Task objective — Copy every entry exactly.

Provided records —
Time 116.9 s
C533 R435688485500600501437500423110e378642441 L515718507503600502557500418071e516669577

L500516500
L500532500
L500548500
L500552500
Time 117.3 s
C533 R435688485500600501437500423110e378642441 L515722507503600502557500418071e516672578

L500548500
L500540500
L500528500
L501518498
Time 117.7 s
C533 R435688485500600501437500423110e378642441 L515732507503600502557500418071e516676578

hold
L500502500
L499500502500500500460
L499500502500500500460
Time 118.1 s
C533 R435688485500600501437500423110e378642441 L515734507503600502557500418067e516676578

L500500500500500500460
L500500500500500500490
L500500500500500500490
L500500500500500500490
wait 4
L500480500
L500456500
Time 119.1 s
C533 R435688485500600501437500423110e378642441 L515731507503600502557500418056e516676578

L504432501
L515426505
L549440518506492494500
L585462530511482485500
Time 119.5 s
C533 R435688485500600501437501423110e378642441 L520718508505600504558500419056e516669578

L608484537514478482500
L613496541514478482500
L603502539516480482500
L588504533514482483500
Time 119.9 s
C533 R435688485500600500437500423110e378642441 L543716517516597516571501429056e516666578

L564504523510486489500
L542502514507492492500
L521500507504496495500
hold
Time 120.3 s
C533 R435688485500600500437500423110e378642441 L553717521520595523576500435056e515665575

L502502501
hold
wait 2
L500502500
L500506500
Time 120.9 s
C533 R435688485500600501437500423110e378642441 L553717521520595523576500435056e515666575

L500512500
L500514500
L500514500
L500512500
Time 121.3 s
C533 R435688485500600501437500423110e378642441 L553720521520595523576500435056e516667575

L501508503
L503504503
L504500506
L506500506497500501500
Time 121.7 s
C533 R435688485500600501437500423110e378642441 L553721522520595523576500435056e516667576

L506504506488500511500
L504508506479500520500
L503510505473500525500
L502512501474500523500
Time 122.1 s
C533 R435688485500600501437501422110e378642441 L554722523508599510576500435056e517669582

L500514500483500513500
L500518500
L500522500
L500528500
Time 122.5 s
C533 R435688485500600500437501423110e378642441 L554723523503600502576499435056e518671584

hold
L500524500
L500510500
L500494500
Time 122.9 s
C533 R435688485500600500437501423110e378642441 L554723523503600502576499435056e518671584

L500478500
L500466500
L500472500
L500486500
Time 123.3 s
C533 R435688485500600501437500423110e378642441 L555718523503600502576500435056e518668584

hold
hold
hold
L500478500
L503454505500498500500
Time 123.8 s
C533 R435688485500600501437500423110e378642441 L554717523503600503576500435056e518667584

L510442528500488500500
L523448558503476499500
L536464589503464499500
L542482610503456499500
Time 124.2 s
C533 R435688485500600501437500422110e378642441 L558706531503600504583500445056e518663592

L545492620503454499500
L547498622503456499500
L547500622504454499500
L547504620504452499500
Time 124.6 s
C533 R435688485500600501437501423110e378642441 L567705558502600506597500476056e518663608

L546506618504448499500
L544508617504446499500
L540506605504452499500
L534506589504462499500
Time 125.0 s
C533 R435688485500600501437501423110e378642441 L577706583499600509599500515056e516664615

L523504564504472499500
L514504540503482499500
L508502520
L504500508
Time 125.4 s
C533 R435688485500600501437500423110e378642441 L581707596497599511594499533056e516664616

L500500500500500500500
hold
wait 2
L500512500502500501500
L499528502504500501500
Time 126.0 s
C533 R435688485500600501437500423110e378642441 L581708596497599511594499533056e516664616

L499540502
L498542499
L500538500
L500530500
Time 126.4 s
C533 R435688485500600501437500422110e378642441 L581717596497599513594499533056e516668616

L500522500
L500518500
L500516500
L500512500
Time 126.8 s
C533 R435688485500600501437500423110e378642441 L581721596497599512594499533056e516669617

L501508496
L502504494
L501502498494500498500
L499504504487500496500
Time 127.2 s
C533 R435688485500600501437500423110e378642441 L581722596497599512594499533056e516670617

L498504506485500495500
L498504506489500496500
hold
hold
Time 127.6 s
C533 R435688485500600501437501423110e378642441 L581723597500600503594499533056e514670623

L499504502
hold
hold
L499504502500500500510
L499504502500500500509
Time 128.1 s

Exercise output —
Time 116.9 s
C533 R435688485500600501437500423110e378642441 L515718507503600502557500418071e516669577

L500516500
L500532500
L500548500
L500552500
Time 117.3 s
C533 R435688485500600501437500423110e378642441 L515722507503600502557500418071e516672578

L500548500
L500540500
L500528500
L501518498
Time 117.7 s
C533 R435688485500600501437500423110e378642441 L515732507503600502557500418071e516676578

hold
L500502500
L499500502500500500460
L499500502500500500460
Time 118.1 s
C533 R435688485500600501437500423110e378642441 L515734507503600502557500418067e516676578

L500500500500500500460
L500500500500500500490
L500500500500500500490
L500500500500500500490
wait 4
L500480500
L500456500
Time 119.1 s
C533 R435688485500600501437500423110e378642441 L515731507503600502557500418056e516676578

L504432501
L515426505
L549440518506492494500
L585462530511482485500
Time 119.5 s
C533 R435688485500600501437501423110e378642441 L520718508505600504558500419056e516669578

L608484537514478482500
L613496541514478482500
L603502539516480482500
L588504533514482483500
Time 119.9 s
C533 R435688485500600500437500423110e378642441 L543716517516597516571501429056e516666578

L564504523510486489500
L542502514507492492500
L521500507504496495500
hold
Time 120.3 s
C533 R435688485500600500437500423110e378642441 L553717521520595523576500435056e515665575

L502502501
hold
wait 2
L500502500
L500506500
Time 120.9 s
C533 R435688485500600501437500423110e378642441 L553717521520595523576500435056e515666575

L500512500
L500514500
L500514500
L500512500
Time 121.3 s
C533 R435688485500600501437500423110e378642441 L553720521520595523576500435056e516667575

L501508503
L503504503
L504500506
L506500506497500501500
Time 121.7 s
C533 R435688485500600501437500423110e378642441 L553721522520595523576500435056e516667576

L506504506488500511500
L504508506479500520500
L503510505473500525500
L502512501474500523500
Time 122.1 s
C533 R435688485500600501437501422110e378642441 L554722523508599510576500435056e517669582

L500514500483500513500
L500518500
L500522500
L500528500
Time 122.5 s
C533 R435688485500600500437501423110e378642441 L554723523503600502576499435056e518671584

hold
L500524500
L500510500
L500494500
Time 122.9 s
C533 R435688485500600500437501423110e378642441 L554723523503600502576499435056e518671584

L500478500
L500466500
L500472500
L500486500
Time 123.3 s
C533 R435688485500600501437500423110e378642441 L555718523503600502576500435056e518668584

hold
hold
hold
L500478500
L503454505500498500500
Time 123.8 s
C533 R435688485500600501437500423110e378642441 L554717523503600503576500435056e518667584

L510442528500488500500
L523448558503476499500
L536464589503464499500
L542482610503456499500
Time 124.2 s
C533 R435688485500600501437500422110e378642441 L558706531503600504583500445056e518663592

L545492620503454499500
L547498622503456499500
L547500622504454499500
L547504620504452499500
Time 124.6 s
C533 R435688485500600501437501423110e378642441 L567705558502600506597500476056e518663608

L546506618504448499500
L544508617504446499500
L540506605504452499500
L534506589504462499500
Time 125.0 s
C533 R435688485500600501437501423110e378642441 L577706583499600509599500515056e516664615

L523504564504472499500
L514504540503482499500
L508502520
L504500508
Time 125.4 s
C533 R435688485500600501437500423110e378642441 L581707596497599511594499533056e516664616

L500500500500500500500
hold
wait 2
L500512500502500501500
L499528502504500501500
Time 126.0 s
C533 R435688485500600501437500423110e378642441 L581708596497599511594499533056e516664616

L499540502
L498542499
L500538500
L500530500
Time 126.4 s
C533 R435688485500600501437500422110e378642441 L581717596497599513594499533056e516668616

L500522500
L500518500
L500516500
L500512500
Time 126.8 s
C533 R435688485500600501437500423110e378642441 L581721596497599512594499533056e516669617

L501508496
L502504494
L501502498494500498500
L499504504487500496500
Time 127.2 s
C533 R435688485500600501437500423110e378642441 L581722596497599512594499533056e516670617

L498504506485500495500
L498504506489500496500
hold
hold
Time 127.6 s
C533 R435688485500600501437501423110e378642441 L581723597500600503594499533056e514670623

L499504502
hold
hold
L499504502500500500510
L499504502500500500509
Time 128.1 s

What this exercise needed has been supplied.